Hints, not guarantees.

requestIdleCallback

Schedule low-priority work in idle time:

js
requestIdleCallback(() => prefetchNextPage(), { timeout: 2000 });

4. Upgrade priority on visibility

A component scrolling toward viewport should bump its data fetch from low to high:

jsx
const ref = useRef();
useEffect(() => {
  const obs = new IntersectionObserver(([entry]) => {
    if (entry.isIntersecting) fetcher.upgrade(jobId, "high");
  }, { rootMargin: "200px" });
  obs.observe(ref.current);
  return () => obs.disconnect();
}, []);

5. Cancel low-priority on high

When a critical request comes in and we're saturated, cancel low-priority in-flight work to free a slot:

js
fetcher.cancelLow();
fetcher.fetch(criticalUrl, {}, "high");

AbortController kills the actual request (frees both browser and server).

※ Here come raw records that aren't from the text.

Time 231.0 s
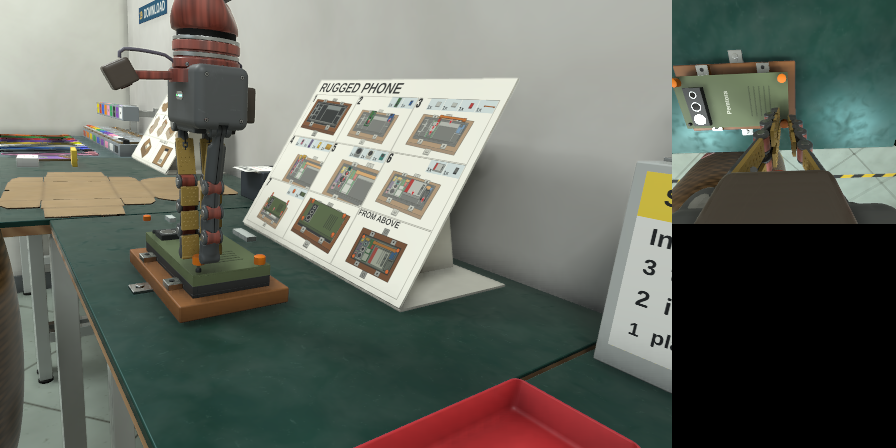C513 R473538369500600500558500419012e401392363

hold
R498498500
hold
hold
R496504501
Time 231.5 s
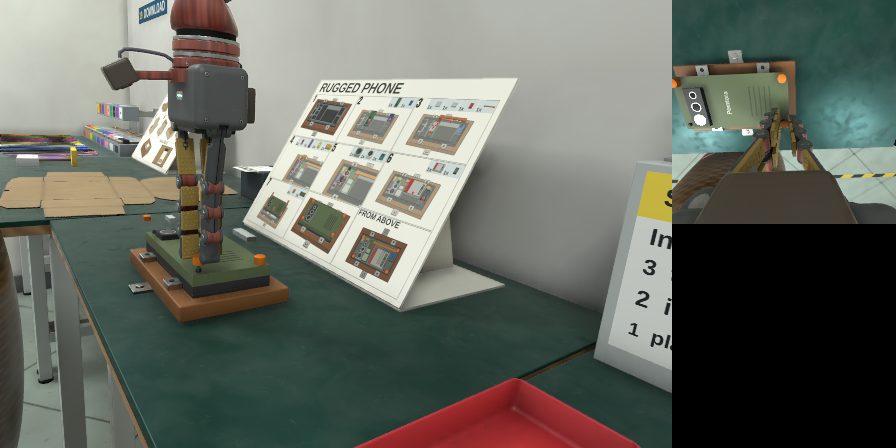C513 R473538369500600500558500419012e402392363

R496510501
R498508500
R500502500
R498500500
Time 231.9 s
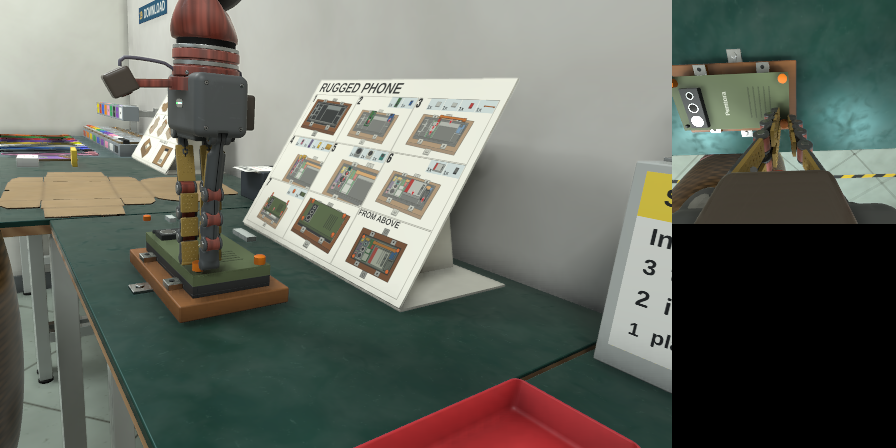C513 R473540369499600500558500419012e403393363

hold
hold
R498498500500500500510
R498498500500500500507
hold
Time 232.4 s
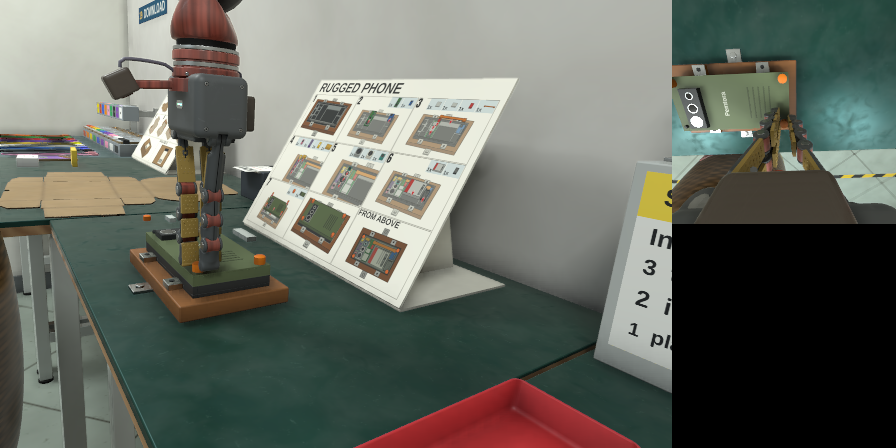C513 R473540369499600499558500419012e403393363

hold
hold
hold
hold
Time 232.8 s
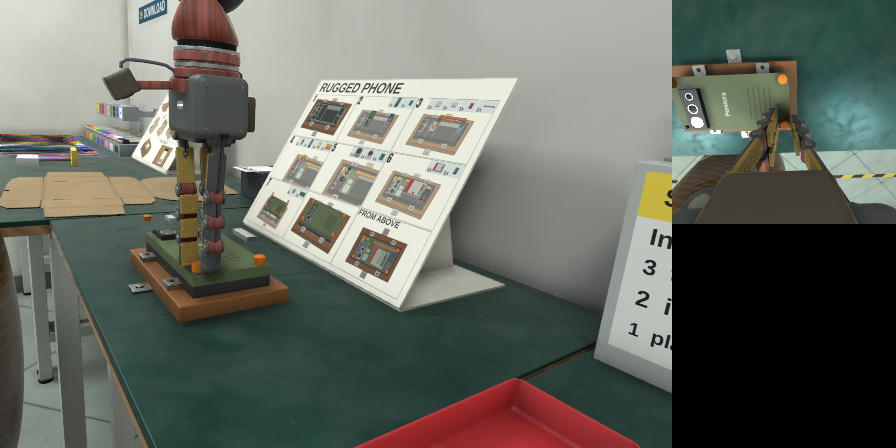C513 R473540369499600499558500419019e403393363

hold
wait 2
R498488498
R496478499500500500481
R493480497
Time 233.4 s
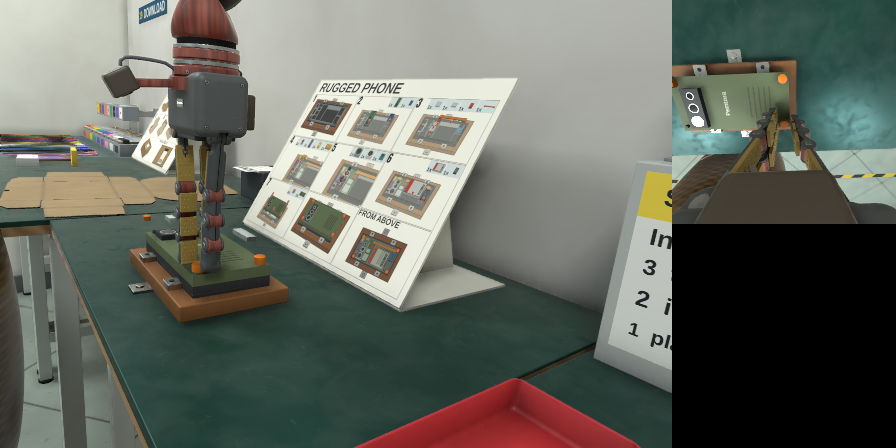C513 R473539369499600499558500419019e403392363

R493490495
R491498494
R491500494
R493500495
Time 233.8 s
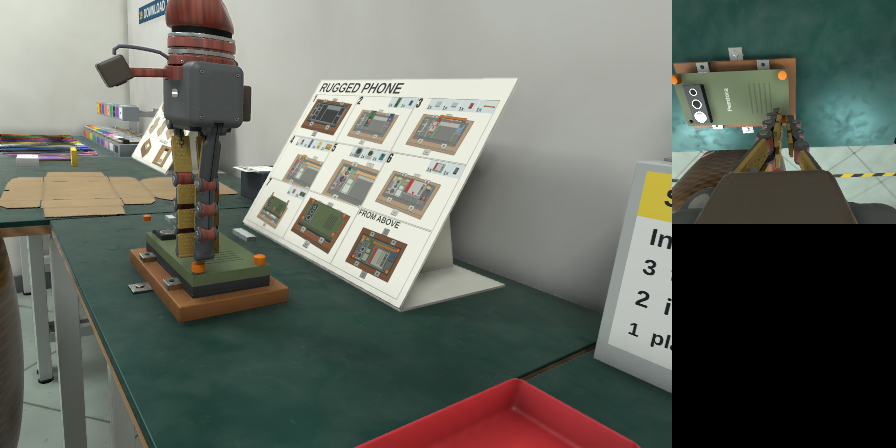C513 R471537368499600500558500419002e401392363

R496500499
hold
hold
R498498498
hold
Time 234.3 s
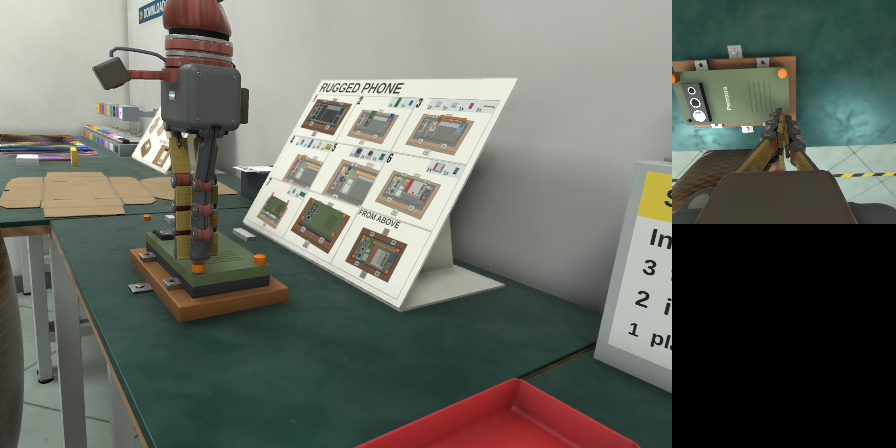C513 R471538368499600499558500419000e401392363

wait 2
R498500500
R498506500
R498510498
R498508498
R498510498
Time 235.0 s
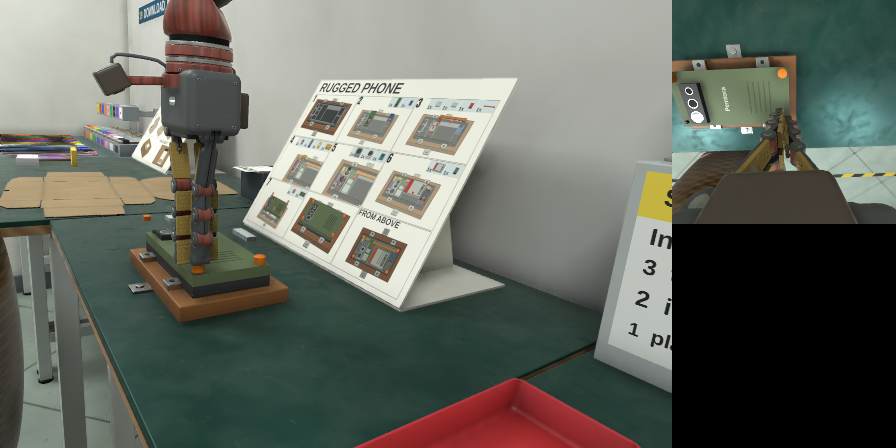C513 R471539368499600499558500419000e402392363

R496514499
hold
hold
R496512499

6. Integration with React Query / SWR

Both have notions of priority via their fetcher functions:

  • Use the priority fetcher as the queryFn.
  • Mark queries as enabled: isVisible for low-priority items.
  • Use prefetchQuery for warm-cache patterns.

7. The actual wins

This pattern matters most:

  • On constrained networks (3G, weak Wi-Fi).
  • For complex pages with many parallel requests.
  • For feed-like UIs where below-the-fold work can starve above-the-fold.

On a fast connection with 5 requests, priority makes little difference. Measure before adding complexity.

8. Patterns to avoid

  • Promise.all on everything — every request fires in parallel; no prioritization possible.
  • Sequential everything — too slow when parallelism would be fine.
  • Custom priority where the browser already prioritizes — for HTTP/2, the browser does some of this; don't fight it.

Interview framing

"Three tiers — critical, normal, low — backed by a priority queue with a concurrency cap. Each fetch goes into its tier's queue; the dispatcher drains high first, then normal, then low. AbortController per job lets us cancel low-priority in-flight work when a high-priority request comes in. IntersectionObserver upgrades a job's priority when its component nears the viewport. Browser primitives help: fetchpriority on resources, { priority: 'low' } on fetch, requestIdleCallback for background work. The pattern earns its keep on constrained networks and feed-heavy UIs — on a fast pipe with few requests, the complexity isn't worth it. Measure first."

Follow-up questions

  • Why use AbortController to cancel low-priority work?
  • What's fetchpriority and when does it actually help?
  • How would this integrate with React Query?
  • When is the complexity NOT worth it?

Common mistakes

  • All requests fired in parallel with no prioritization.
  • Manual priority that fights the browser's scheduler.
  • No cancellation — low priority requests keep running.
  • Premature complexity when the network isn't the bottleneck.

Performance considerations

  • Critical for mobile and feed-heavy apps. Combine with HTTP/2 multiplexing — the browser opens fewer connections than HTTP/1.

Edge cases

  • Low-priority request becomes high after scroll.
  • Network drops with high-priority in flight.
  • Server-side rate limit returns 429 — back off, don't retry rapidly.

Real-world examples

  • News feeds: above-the-fold critical, below-the-fold deferred.
  • Image galleries: visible images first, prefetch on hover.

Senior engineer discussion

Seniors layer priority on top of React Query / SWR, use AbortController for true cancellation, and only deploy the complexity where measurement shows it helps.